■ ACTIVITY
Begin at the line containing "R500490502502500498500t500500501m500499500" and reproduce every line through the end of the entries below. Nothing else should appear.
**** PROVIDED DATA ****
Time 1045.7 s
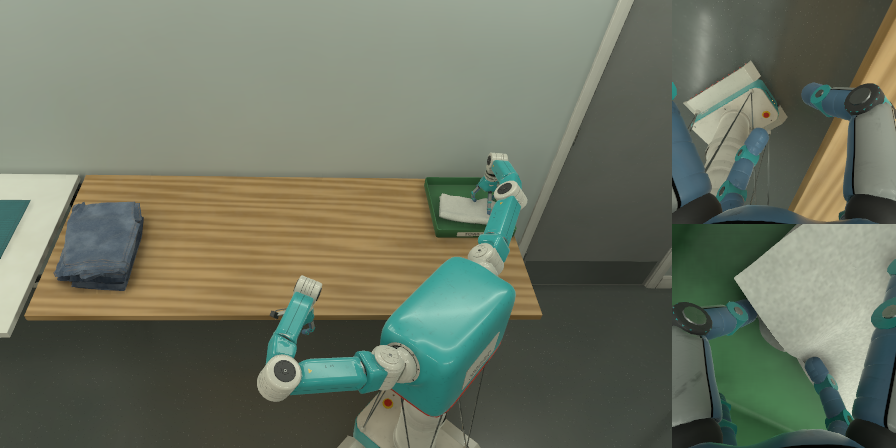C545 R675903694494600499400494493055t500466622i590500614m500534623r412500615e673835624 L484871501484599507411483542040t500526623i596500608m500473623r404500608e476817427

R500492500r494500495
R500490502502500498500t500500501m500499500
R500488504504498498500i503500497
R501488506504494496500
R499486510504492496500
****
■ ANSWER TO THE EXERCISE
R500490502502500498500t500500501m500499500
R500488504504498498500i503500497
R501488506504494496500
R499486510504492496500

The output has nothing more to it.